Sujeto activo de este delito puede ser cualquier persona mayor de edad.
Objeto del delito. La humanidad del señor UMAÑA MEDINA resultó afectada con
la pérdida de su vida.
Acción. Se observa la acción de un sujeto que sin un motivo aparente realiza disparos de
arma de fuego en contra del ahora occiso UMAÑA MEDINA, situación que no deriva de
un acto carente de voluntad.
Resultado. A consecuencia de las heridas producidas por los disparos de arma de fuego el
señor UMAÑA MEDINA resultó muerto.
Relación de causalidad. De los informes médico legales de levantamiento de cadáver de fs.
5 rendido por la Doctora ANA MARIA RAMOS DE ALVARADO, se determina sin lugar
a dudas que la muerte de CARLOS FRANCISCO UMAÑA MEDINA, fue producida por:
herida perforante toracoabdominal, producida por arma de fuego presentando el cadáver de
la víctima perforación y hemorragia de cabidad pleural, hemorragia del mediastino anterior,
hemorragia del músculo diafragma, colapso pulmonar, perforación y hemorragia de cabidad
peritoneal, destrucción y hemorragia del hígado, lesión de ligamento hepatoduodenal,
infiltración hemorrágica de músculos torácicos y del brazo derecho, fracturas costales.
Además se cuenta con el informe de autopsia de fs. 6 al 8, rendido por el DR. RAFAEL
EDUARDO SALGADO CASTRO, teniéndose por establecido con ambos documentos que
la muerte es a consecuencia directa de disparos efectuados por arma de fuego.
AUTORÍA.
Ningún testigo ha sido claro en cuanto a manifestar que haya presenciado el momento
preciso en que se realizaron los disparos en contra de la víctima, a excepción del testigo
JIMENEZ TORRES, sin embargo y como ya se advirtió al momento de valorar su
testimonio, no fue categórico al señalar a la persona del imputado ORTIZ AREVALO, a
quien nominó como Madona, como el causante de los disparos, ya que en el curso de su
deposición varió el curso de los hechos, en un primer momento emitiendo expresiones
como "yo me imagino que él disparó", para luego manifestar más adelante que en efecto
había visto que era aquel quien disparó, así también es evidente la ocultación de
información por parte de éste, constatada en el hecho de no ser claro en cuanto al número
de personas con las que se acompañaba o en cuanto a su lugar de ubicación al momento de
los disparos, situación que generó serias dudas en cuanto a su credibilidad y por ende al
contenido de su relato, no siendo por lo tanto suficiente dicho testimonio para tener por
individualizada a la persona del imputado como el causante de los disparos, sobre todo
cuando se mencionó de parte de éste que el imputado se hacía acompañar de otra persona,
por lo que cabe la posibilidad de que fuera esta otra quien disparara.

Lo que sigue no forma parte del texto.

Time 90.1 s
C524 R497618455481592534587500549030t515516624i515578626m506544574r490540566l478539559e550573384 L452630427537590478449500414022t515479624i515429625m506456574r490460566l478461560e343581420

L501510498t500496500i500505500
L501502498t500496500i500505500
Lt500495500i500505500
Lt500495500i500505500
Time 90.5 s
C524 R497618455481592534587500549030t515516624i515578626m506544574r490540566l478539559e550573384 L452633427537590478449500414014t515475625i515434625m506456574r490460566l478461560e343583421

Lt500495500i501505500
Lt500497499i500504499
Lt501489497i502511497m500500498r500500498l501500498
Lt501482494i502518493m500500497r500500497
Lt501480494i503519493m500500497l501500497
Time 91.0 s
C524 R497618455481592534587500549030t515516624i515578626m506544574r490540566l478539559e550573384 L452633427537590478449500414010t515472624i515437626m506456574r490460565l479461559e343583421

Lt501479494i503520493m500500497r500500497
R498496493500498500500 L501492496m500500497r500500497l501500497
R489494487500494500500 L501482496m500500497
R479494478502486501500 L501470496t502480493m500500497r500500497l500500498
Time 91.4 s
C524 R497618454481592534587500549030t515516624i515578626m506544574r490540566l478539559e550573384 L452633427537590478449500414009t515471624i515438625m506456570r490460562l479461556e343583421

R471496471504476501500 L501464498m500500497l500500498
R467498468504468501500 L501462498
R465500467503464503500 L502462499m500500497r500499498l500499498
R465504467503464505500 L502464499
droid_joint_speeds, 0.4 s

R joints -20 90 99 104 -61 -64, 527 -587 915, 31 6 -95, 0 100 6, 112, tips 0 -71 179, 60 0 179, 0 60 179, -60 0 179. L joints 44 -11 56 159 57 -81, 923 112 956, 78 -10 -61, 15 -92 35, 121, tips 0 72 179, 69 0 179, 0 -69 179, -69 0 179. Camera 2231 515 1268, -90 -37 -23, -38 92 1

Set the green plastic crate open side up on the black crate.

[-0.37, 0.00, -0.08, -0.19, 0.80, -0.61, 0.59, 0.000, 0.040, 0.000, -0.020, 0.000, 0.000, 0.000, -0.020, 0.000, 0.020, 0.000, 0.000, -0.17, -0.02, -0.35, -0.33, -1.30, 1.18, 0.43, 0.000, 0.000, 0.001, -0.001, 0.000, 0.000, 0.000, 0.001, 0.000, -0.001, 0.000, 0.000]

Visto lo anterior así como las pruebas vertidas en el juicio estiman estos jueces no
establecida la autoría de ROBERTO CARLOS ORTIZ AREVALO, en el homicidio, ello
en razón de la falta de un señalamiento directo mediante el interrogatorio en el desarrollo
del juicio así como de otro tipo de identificación, llámese reconocimiento en rueda de
personas para el caso, lo que determina que no existen condiciones para que el Tribunal
pueda arribar a algún tipo de certeza en la culpabilidad del imputado, por lo que sin más
análisis es procedente absolverle penal y civilmente.
HOMICIDIO TENTADO EN DOUGLAS ARMANDO MARTINEZ.
Sujeto pasivo. Lo puede ser cualquier persona natural.
Objeto material. Ha sido la integridad física con peligro en la vida de MARTINEZ,
afectada por medio de lesiones sufridas en su humanidad.
Acción. Se percibe la actividad de un sujeto que introduciendo su mano por una ventana
efectúa disparos hacia adentro de una casa de habitación, uno de los cuales impacta en la
humanidad de MARTINEZ.
Resultado. Como producto de los disparos efectuados en la humanidad de MARTINEZ este
resultó lesionado, aunque la muerte no se produjo.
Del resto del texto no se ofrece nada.